6.828 笔记8

date: 2019-03-02
tags: OS 6.828

这里会记录阅读6.828课程lecture note的我的个人笔记。可能会中英混杂，不是很适合外人阅读，也请见谅。

Lecture 9: Locking

lock的简单抽象：

  lock l
  acquire(l)
    x = x + 1 -- "critical section"
  release(l)

lock就是一个object，如果多个线程调用acquire，只有一个thread能拿到，其他的就需要等待release。

程序经常有很多数据，也就对应很多锁，不同的数据对应不同的锁。不过注意，锁并不是和数据绑定的，而是在和数据相关的critical region使用的。

那我们什么时候需要锁呢？

当2个或更多的线程触及到内存时。
当至少一个线程写入时。

执行上述的规则时，太过保守或是太过自由都不好。有的时候故意有一些race没关系。

那我们能不能自动加锁呢？比如说每个数据都自动的和一个锁相连。

这样太死板，会出现问题，比如说rename("d1/x", "d2/y")，实行的步骤就会是

lock d1, erase x, unlock d1
lock d2 add y unlock d2

这样会导致有一段时间文件消失了，那么信息也就没了...我们需要的是：

lock d1; lock d2;
erase x, add y
unlock d2; unlock d1

也就是说程序员需要能够控制中间过程。

我们可以把锁想想成如下几点：

avoid lost update
create atomic multi-step operations -- hide intermediate states
maintain invariants on a data structure

deadlock

对于上面的那个rename，对于有2个锁的方案，如果同时运行rename(d1/x, d2/y)和rename(d2/a, d1/b)就会发生死锁。

解决方案就是让程序员给所有的锁制定一个顺序，并让代码遵循这个顺序。显然这是很复杂的。。。

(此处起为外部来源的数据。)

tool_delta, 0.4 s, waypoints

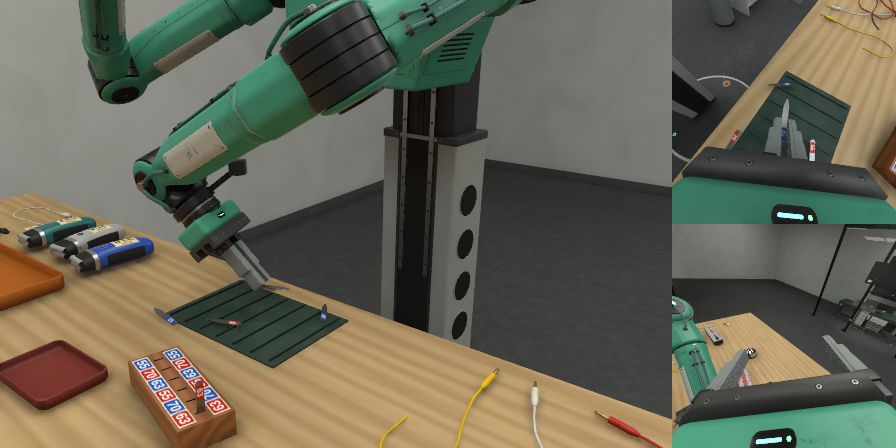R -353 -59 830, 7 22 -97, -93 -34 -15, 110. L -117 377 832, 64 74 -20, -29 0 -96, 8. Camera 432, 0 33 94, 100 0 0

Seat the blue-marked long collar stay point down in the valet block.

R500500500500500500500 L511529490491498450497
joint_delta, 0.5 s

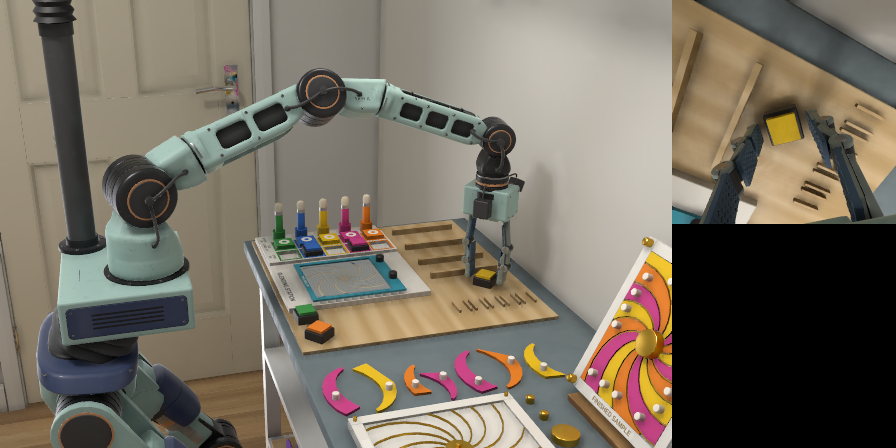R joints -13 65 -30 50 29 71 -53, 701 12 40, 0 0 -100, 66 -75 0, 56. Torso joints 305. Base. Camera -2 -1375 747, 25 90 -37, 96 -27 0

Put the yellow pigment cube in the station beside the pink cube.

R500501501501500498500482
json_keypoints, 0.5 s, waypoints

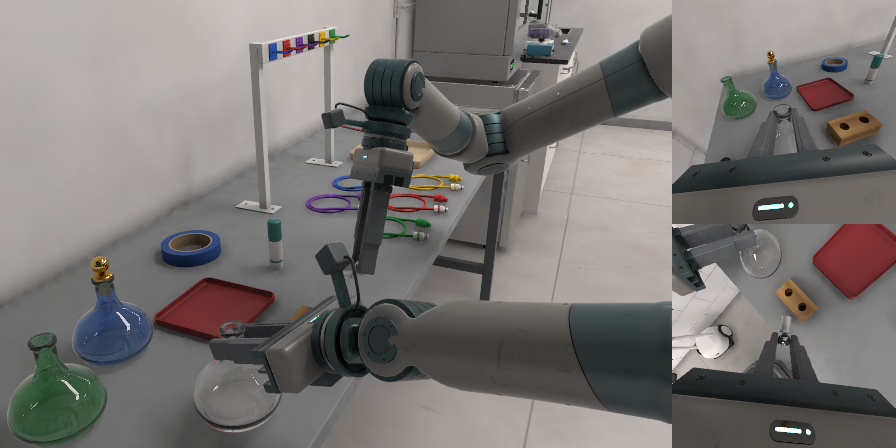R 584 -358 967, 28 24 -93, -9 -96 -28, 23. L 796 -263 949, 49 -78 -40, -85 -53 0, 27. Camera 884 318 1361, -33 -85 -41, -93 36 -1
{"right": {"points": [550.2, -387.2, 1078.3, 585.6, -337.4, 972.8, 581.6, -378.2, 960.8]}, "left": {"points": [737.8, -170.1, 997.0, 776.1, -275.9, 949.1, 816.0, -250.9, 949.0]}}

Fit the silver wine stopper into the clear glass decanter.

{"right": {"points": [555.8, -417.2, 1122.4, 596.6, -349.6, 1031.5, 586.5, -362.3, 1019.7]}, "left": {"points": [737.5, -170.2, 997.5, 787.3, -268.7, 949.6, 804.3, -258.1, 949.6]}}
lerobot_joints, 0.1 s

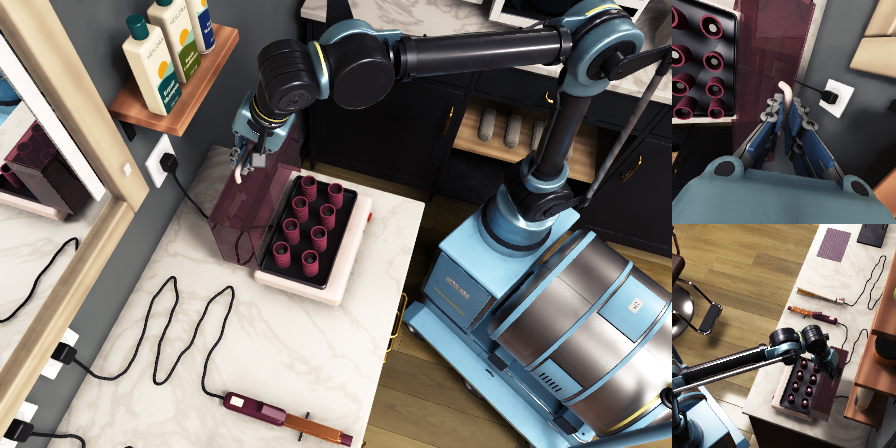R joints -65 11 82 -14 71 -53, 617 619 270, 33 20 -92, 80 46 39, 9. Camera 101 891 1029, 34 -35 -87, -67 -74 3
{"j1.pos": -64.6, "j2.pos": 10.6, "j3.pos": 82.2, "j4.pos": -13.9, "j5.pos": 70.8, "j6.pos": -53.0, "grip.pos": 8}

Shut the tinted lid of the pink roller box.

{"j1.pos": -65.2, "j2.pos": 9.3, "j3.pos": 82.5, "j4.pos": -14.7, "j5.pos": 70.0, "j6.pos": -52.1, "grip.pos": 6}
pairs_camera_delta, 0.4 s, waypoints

lock vs modularity tradeoff

同时这个解决方案会出现一个tradeoff，因为为了避免死锁，我们需要知道函数里面是怎么上锁的。或者说locks are often not the provate business of individual modules。所以一些时候，我们就粗暴的在函数两端上锁来使其变为单线程运行的。

Locks and parallleism

锁实际上是在避免并行操作。而符合分割数据和锁，或者说设计"fine grained locks"是很难的。所以一般从一个单独的大锁开始，如果有需要再分为多个锁。

lock in xv6

比如ide.c，里面只有idelock这一个锁。

implement locks

下面的这种实现方法为什么不对呢？

  why not:
    struct lock { int locked; }
    acquire(l) {
      while(1){
        if(l->locked == 0){ // A
          l->locked = 1;    // B
          return;
        }
      }
    }

因为有两个程序先后运行到A，而从而都获取了锁。所以我们应该把A,B变得atomic

在x86中，有一个指令xchg就是用来做这个的，从而使得锁的实现变为：

  acquire(l){
    while(1){
      if(xchg(&l->locked, 1) == 0){
        break
      }
    }
  }

xv6的实际代码是（spinlock.c）：

void
acquire(struct spinlock *lk)
{
  pushcli(); // disable interrupts to avoid deadlock.
  if(holding(lk))
    panic("acquire");

  // The xchg is atomic.
  while(xchg(&lk->locked, 1) != 0)
    ;

  // Tell the C compiler and the processor to not move loads or stores
  // past this point, to ensure that the critical section's memory
  // references happen after the lock is acquired.
  __sync_synchronize();

  // Record info about lock acquisition for debugging.
  lk->cpu = mycpu();
  getcallerpcs(&lk, lk->pcs);
}

注意出了使用了xchg，还使用了pushcli，也就是关闭了中断机制，因为中断可能会导致死锁。

release的代码就简单的多：

void
release(struct spinlock *lk)
{
  if(!holding(lk))
    panic("release");

  lk->pcs[0] = 0;
  lk->cpu = 0;

  // Tell the C compiler and the processor to not move loads or stores
  // past this point, to ensure that all the stores in the critical
  // section are visible to other cores before the lock is released.
  // Both the C compiler and the hardware may re-order loads and
  // stores; __sync_synchronize() tells them both not to.
  __sync_synchronize();

  // Release the lock, equivalent to lk->locked = 0.
  // This code can't use a C assignment, since it might
  // not be atomic. A real OS would use C atomics here.
  asm volatile("movl $0, %0" : "+m" (lk->locked) : );

  popcli();
}

这里之所以要调用__sync_synchronize()，就是因为编译器可能会在优化的时候更改指令顺序。如，虽然我们写的是：

  Core A:          Core B:
    locked = 1
    x = x + 1      while(locked == 1)
    locked = 0       ...
                   locked = 1
                   x = x + 1
                   locked = 0

但是有可能会被优化为：

      locked = 1
      locked = 0
      x = x + 1

这样就让锁失效了。__sync_synchronize()就是有这样的作用，让编译器不会move a memory reference past it. 事实上xchg也会有同样的效果（intel保证的）。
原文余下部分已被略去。